The disclosed examples, implementations, and various embodiments of any one of those inventions whose teachings may be presented within this disclosure are merely illustrative to convey with reasonable clarity to those skilled in the art the teachings of this disclosure. As these implementations and embodiments may be described with reference to exemplary illustrations or specific figures, various modifications or adaptations of the methods and/or specific structures described can become apparent to those skilled in the art. All such modifications, adaptations, or variations that rely upon this disclosure and these teachings found herein, and through which the teachings have advanced the art, are to be considered within the scope of the one or more inventions whose teachings may be presented within this disclosure. Hence, the present descriptions and drawings should not be considered in a limiting sense, as it is understood that an invention presented within a disclosure is in no way limited to those embodiments specifically illustrated.
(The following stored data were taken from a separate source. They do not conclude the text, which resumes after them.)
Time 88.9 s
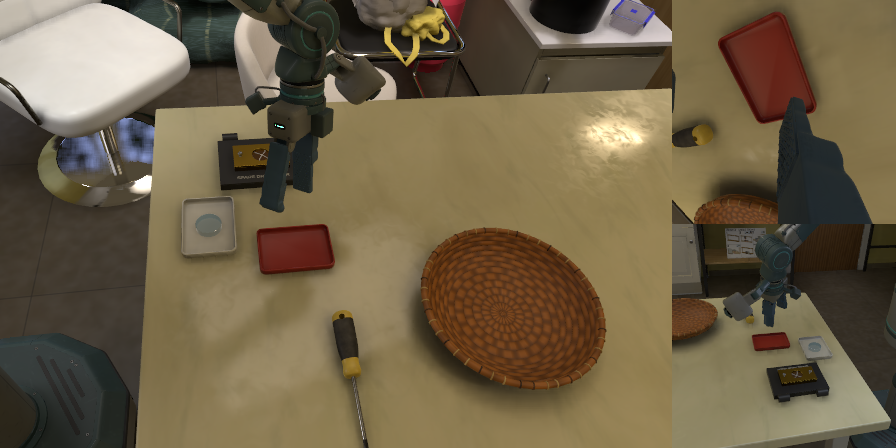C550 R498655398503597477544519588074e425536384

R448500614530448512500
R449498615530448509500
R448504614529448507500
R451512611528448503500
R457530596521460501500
Accordingly, the above description and any accompanying drawings, illustrations, and figures are intended to be illustrative but not restrictive. The scope of any invention presented within this disclosure should, therefore, be determined not with simple reference to the above description and those embodiments shown in the figures, but instead should be determined with reference to the pending claims along with their full scope or equivalents.